Sunday, December 26, 2010

MIT changes carbon dioxide into building materials by transgenic yeast

Many marine organisms by carbon dioxide dissolved in sea water and various mineral ions to create a rock solid case, Belcher has created this for inspiration and transformation of yeast. (Her doctoral thesis in 1997 as the research object is to abalone, abalone shell composed mainly of calcium carbonate, abnormal hard.)
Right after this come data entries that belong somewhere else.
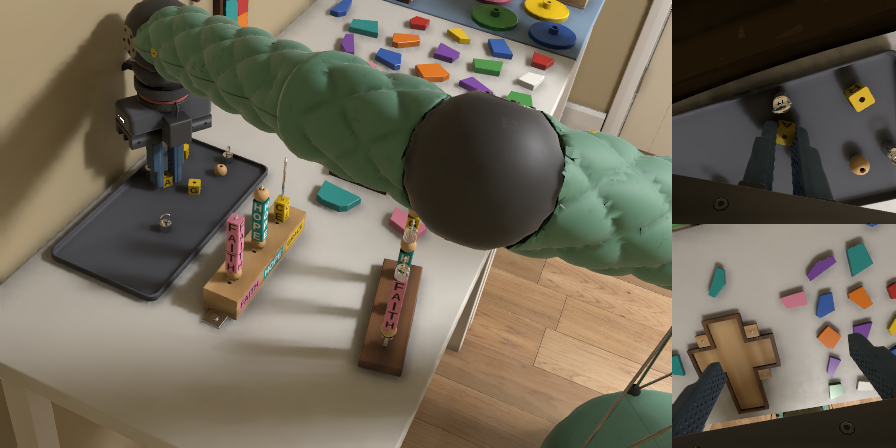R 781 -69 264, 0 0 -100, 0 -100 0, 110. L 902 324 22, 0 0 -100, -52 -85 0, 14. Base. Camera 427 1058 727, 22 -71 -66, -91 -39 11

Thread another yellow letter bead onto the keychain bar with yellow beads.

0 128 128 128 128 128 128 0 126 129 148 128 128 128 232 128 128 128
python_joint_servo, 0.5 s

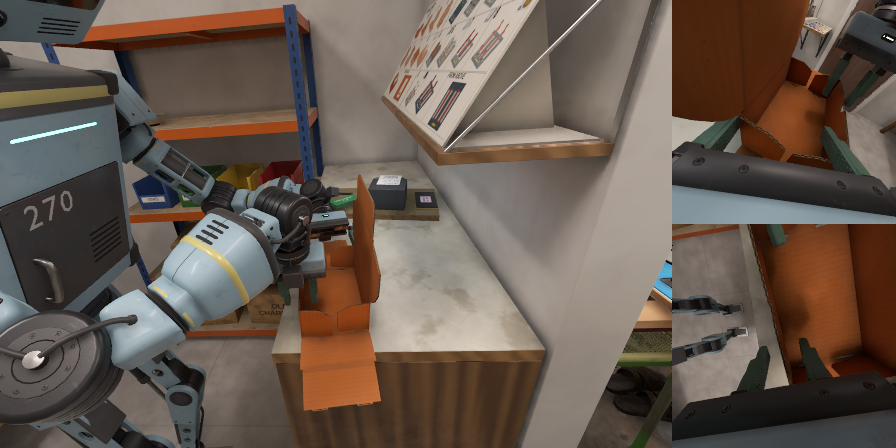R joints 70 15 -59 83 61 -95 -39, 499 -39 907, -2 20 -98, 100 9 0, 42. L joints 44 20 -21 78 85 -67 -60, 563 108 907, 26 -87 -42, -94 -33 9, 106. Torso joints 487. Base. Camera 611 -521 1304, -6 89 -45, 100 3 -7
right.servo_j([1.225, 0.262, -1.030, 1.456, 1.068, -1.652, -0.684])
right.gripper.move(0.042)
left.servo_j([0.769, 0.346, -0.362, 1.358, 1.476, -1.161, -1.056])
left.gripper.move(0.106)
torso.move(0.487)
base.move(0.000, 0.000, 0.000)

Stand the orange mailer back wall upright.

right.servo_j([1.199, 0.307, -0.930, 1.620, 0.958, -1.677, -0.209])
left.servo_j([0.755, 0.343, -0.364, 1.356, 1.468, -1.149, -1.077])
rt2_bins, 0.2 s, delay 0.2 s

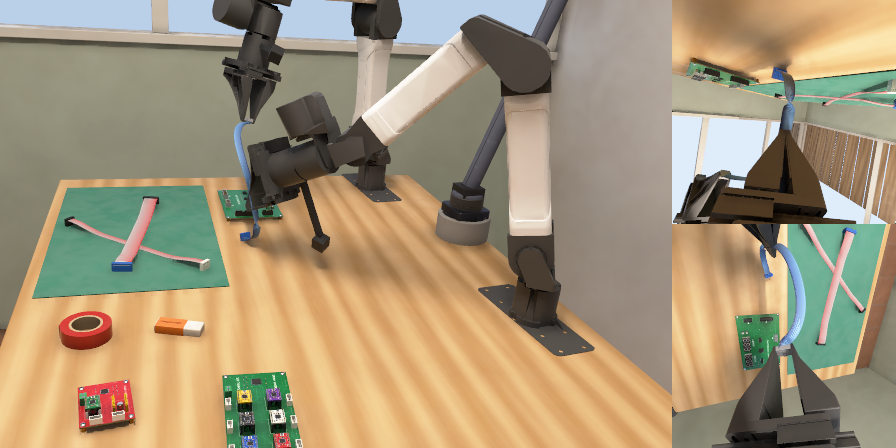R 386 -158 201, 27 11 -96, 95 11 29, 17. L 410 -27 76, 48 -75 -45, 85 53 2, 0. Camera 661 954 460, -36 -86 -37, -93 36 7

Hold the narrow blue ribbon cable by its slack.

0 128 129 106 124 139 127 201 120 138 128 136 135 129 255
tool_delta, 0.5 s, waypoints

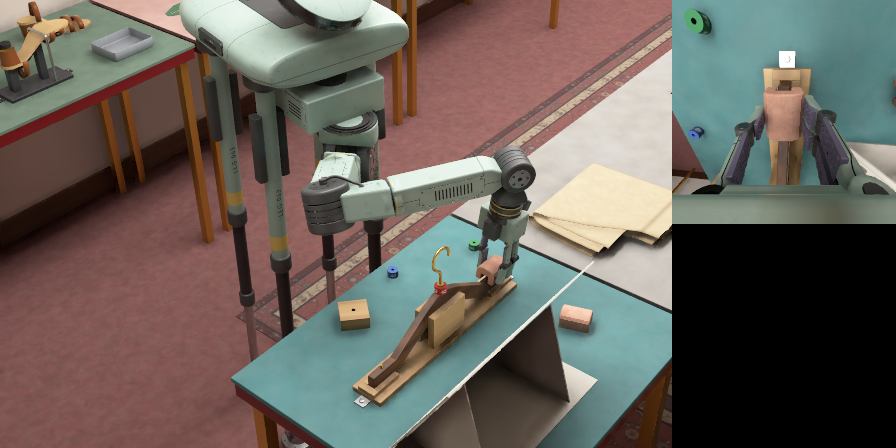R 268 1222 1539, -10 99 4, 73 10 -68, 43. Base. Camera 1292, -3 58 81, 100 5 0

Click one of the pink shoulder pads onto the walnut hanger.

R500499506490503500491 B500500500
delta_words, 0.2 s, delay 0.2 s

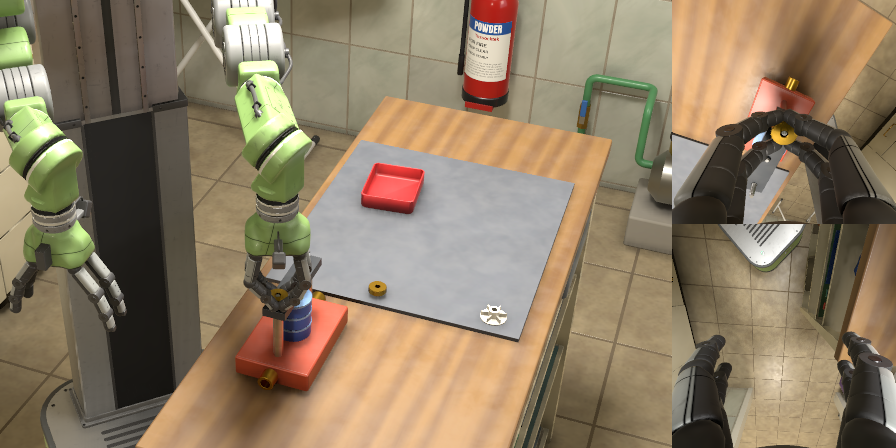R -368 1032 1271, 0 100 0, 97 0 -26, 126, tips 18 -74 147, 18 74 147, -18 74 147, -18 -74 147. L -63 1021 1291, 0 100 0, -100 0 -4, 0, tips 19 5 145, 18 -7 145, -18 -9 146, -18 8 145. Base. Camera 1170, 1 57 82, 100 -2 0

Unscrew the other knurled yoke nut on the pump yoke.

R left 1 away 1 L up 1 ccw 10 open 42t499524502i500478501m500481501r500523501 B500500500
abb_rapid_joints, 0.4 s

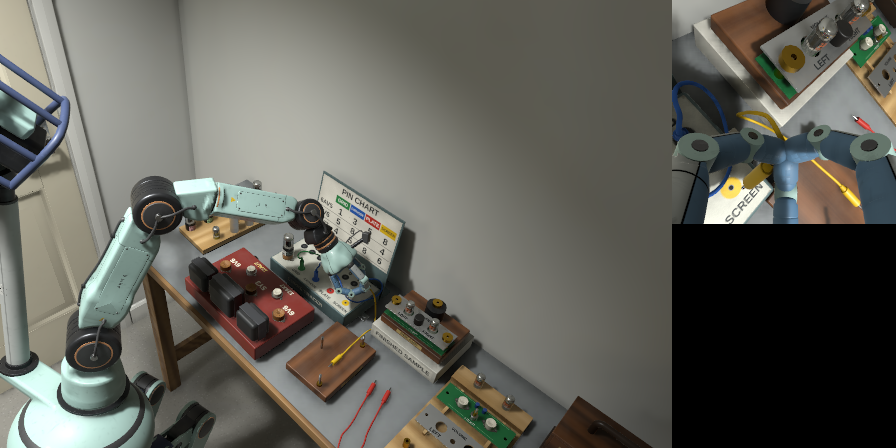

Funded by the Italian ENI Group (Fortune 500 company, the headquarters of Italy, mainly engaged in oil refining), Massachusetts Institute of Technology transfer of this carbon dioxide, carbonate process takes two steps to complete. First, to capture carbon dioxide from the water. Second, the dissolved carbon dioxide and mineral ions to produce a solid carbonate.
Yeast does not normally respond to carbon dioxide and other self-made, so Belcher and her students must be reformed to express their abalone body similar to those in the genes. Those genes can communicate by encoding the production of enzymes and other proteins, thus promoting the mineralization of carbon dioxide in the process of movement. The researchers used computer modeling and other scientific methods to identify new proteins contribute to the mineralization process.
"We are trying to simulate the natural biological process," Belcher said. But "we do not intend to create a completely different organism and abalone."